Pena e ira (publicado originalmente em 23/4/2013)
Ao ver o elenco de ‘O Mestre’ (2012) previ outro bom argumento de Paul Thomas Anderson, cineasta à frente de destaques como ‘Sangue Negro’ (2010), ‘Boogie Nights– Prazer sem Limites’. Em compensação, recordei de ‘Magnólia’ (1999), também realizado por ele e sobre o qual entendi pouca coisa, para não dizer coisa alguma. A trama do ano passado versava acerca de Freddie Quell (Joaquin Phoenix) e seus delírios de aleivosia. Marinheiro da Segunda Guerra, é traumatizado por tudo o que viu em combate e em consequência tem arroubos de violência e ataques de ansiedade. Mas quer ter a vidinha simples de volta. Tenta ser fotógrafo. Fracassa. Despeja as frustrações nas bebidas e o álcool eleva a demência. Um dia, acaso, esbarra na palestra de Lancaster Dodd (Philip Seymour Hoffman), líder duma seita religiosa denominada ‘A Causa’. O homem é perito na lábia, convence a todos à sua ideia de rever o passado para consertar o presente, além das curas espirituais e o autocontrole. Peggy Dodd (Amy Adams) é a esposa do pastor, a sua confidente e auxiliar nos momentos mais dramáticos.

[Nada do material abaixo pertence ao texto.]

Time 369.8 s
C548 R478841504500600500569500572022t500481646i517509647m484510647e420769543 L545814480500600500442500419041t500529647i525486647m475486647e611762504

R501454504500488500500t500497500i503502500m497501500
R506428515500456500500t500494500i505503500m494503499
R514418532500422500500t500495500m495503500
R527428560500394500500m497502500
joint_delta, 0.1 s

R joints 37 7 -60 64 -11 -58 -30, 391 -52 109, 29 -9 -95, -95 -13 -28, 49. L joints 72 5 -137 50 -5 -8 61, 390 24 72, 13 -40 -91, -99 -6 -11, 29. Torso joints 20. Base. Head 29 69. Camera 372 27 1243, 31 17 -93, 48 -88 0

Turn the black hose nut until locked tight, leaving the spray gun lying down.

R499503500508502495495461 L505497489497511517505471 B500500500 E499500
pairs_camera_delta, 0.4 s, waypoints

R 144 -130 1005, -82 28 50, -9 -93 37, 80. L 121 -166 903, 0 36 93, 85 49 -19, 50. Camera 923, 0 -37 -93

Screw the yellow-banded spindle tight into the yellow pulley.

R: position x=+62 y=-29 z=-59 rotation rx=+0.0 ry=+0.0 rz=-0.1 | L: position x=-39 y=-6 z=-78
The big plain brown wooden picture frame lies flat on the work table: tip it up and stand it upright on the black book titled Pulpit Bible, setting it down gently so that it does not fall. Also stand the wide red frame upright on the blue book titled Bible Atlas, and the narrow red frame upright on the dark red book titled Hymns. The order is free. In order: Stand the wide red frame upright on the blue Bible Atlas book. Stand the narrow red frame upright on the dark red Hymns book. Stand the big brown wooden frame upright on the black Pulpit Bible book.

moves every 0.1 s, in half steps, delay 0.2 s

Nessas nossas atualidades com Felicianos, Jeans, Danielas e Bolsonaros um filme como este vem a calhar. Isto se ‘O Mestre’ tivesse resultado num bom programa. Anderson dirigiu e roteirizou e caprichou demais na feitura. Tenho de ter cuidado para escrever isto, pois aprimorar a esmo pode ser do mesmo modo prejudicial. E ele fez isso. O efeito é devastador. ‘O Mestre’ é um longa-metragem de quase 2h30 de duração e parece, ao passar dos minutos, arrastar-se como aquela lesma que persegue a tartaruga. Parecem existir muros entre o trio principal de atores (Hoffman, Adams e Phoenix) e os três se batem nos diálogos. Não há a contracena. É engraçado constatar tal fato com profissionais tão gabaritados. Porém, é a verdade. O diretor deve ter confundido-os com um script desajeitado, em até certo ponto arrogante. Há quem elogie a fita, claro, mas não eu... As atuações, que bem poderiam ser boas, pelo menos, nem isso são. ‘O Mestre’ foi danoso aos envolvidos e será comprovado para frente.
Tem hora, como quando vi o filme, que fico com ódio do cinema hollywoodiano. Mas ele não é o culpado. Penso nisto e a ira transforma-se em pena. Quem Anderson queria parodiar, ou plagiar com ‘O Mestre’? Chico Anysio inspirou-se em Jim Jones para o seu Tim Tones, caricatura fenomenal de religiosos corruptos. Se você não ligou um ponto ao outro, ate-os. Fanatismo é o alvo do cineasta. Óbvio. Tenho desgosto por este tipo de parte religiosa e aplaudiria o filme se ele fosse bem rodado. O que escrevo aqui são críticas a esta sétima arte de ‘O Mestre’ e não às orações de quem quer que seja.
Por incrível que pareça, vá lá, refugo para Phoenix. O ator teve problemas recentemente, com aparições estranhas em programas de TV e declarações igualmente esquisitas, mas exerceu – e foi o único a fazê-lo – dignamente o seu papel como o perturbado rendido à devoção tresloucada. Recebeu a indicação ao Oscar de ator, mas perdeu ao extraordinário Daniel Day Lewis, por ‘Lincoln’. Hoffman e Adams receberam indicações como coadjuvantes, imerecidas. Aliás, Hoffman dificilmente atingirá a eficiência de ‘Capote’ (2005), quando, no papel-título, o do jornalista Truman Capote, arrebatou as multidões, levou vários prêmios, entre eles o da Academia. Adams, por sua vez, é uma coitada. Linda, porém coitada. Dentre suas dezenas de realizações, somente um bom: ‘O Vencedor’ (2010), pelo qual esteve entre as concorrentes a coadjuvante. Participou de ‘Dúvida’ (2008), mais uma história ótima, entretanto está em uma ponta. Já J. Phoenix tem no currículo títulos do porte de ‘Gladiador’ (2000) e ‘Johnny & Junne’ (2005), mas buracos como ‘Sinais’ (2002) e ‘A Vila’ (2004). ‘O Mestre’ entrará na segunda porção. E tomara que P. T. Anderson se calibre com intensidade mais baixa da próxima vez.